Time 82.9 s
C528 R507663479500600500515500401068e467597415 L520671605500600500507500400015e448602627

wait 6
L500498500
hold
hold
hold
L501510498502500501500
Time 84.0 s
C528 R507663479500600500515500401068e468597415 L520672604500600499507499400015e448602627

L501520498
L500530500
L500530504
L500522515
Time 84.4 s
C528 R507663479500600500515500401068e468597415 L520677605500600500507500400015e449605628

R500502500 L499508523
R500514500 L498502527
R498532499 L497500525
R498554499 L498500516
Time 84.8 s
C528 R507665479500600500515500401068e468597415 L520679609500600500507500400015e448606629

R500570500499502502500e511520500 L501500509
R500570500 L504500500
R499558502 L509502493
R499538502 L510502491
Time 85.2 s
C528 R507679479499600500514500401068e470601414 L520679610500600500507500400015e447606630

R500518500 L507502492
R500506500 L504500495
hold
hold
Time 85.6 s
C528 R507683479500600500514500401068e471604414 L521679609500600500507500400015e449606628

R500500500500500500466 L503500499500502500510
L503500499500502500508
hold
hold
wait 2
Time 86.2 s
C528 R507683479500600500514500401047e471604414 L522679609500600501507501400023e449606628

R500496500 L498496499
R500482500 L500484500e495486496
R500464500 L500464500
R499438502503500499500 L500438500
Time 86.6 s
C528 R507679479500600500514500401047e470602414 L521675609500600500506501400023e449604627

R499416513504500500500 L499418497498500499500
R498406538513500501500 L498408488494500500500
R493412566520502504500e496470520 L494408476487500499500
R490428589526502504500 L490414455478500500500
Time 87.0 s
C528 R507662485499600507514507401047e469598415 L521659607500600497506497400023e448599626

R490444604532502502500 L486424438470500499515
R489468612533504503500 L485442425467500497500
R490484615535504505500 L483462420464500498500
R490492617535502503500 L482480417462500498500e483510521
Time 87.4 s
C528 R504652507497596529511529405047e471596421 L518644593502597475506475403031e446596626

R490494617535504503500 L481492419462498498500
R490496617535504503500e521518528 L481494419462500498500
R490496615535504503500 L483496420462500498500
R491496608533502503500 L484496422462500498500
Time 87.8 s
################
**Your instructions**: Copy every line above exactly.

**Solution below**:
Time 82.9 s
C528 R507663479500600500515500401068e467597415 L520671605500600500507500400015e448602627

wait 6
L500498500
hold
hold
hold
L501510498502500501500
Time 84.0 s
C528 R507663479500600500515500401068e468597415 L520672604500600499507499400015e448602627

L501520498
L500530500
L500530504
L500522515
Time 84.4 s
C528 R507663479500600500515500401068e468597415 L520677605500600500507500400015e449605628

R500502500 L499508523
R500514500 L498502527
R498532499 L497500525
R498554499 L498500516
Time 84.8 s
C528 R507665479500600500515500401068e468597415 L520679609500600500507500400015e448606629

R500570500499502502500e511520500 L501500509
R500570500 L504500500
R499558502 L509502493
R499538502 L510502491
Time 85.2 s
C528 R507679479499600500514500401068e470601414 L520679610500600500507500400015e447606630

R500518500 L507502492
R500506500 L504500495
hold
hold
Time 85.6 s
C528 R507683479500600500514500401068e471604414 L521679609500600500507500400015e449606628

R500500500500500500466 L503500499500502500510
L503500499500502500508
hold
hold
wait 2
Time 86.2 s
C528 R507683479500600500514500401047e471604414 L522679609500600501507501400023e449606628

R500496500 L498496499
R500482500 L500484500e495486496
R500464500 L500464500
R499438502503500499500 L500438500
Time 86.6 s
C528 R507679479500600500514500401047e470602414 L521675609500600500506501400023e449604627

R499416513504500500500 L499418497498500499500
R498406538513500501500 L498408488494500500500
R493412566520502504500e496470520 L494408476487500499500
R490428589526502504500 L490414455478500500500
Time 87.0 s
C528 R507662485499600507514507401047e469598415 L521659607500600497506497400023e448599626

R490444604532502502500 L486424438470500499515
R489468612533504503500 L485442425467500497500
R490484615535504505500 L483462420464500498500
R490492617535502503500 L482480417462500498500e483510521
Time 87.4 s
C528 R504652507497596529511529405047e471596421 L518644593502597475506475403031e446596626

R490494617535504503500 L481492419462498498500
R490496617535504503500e521518528 L481494419462500498500
R490496615535504503500 L483496420462500498500
R491496608533502503500 L484496422462500498500
Time 87.8 s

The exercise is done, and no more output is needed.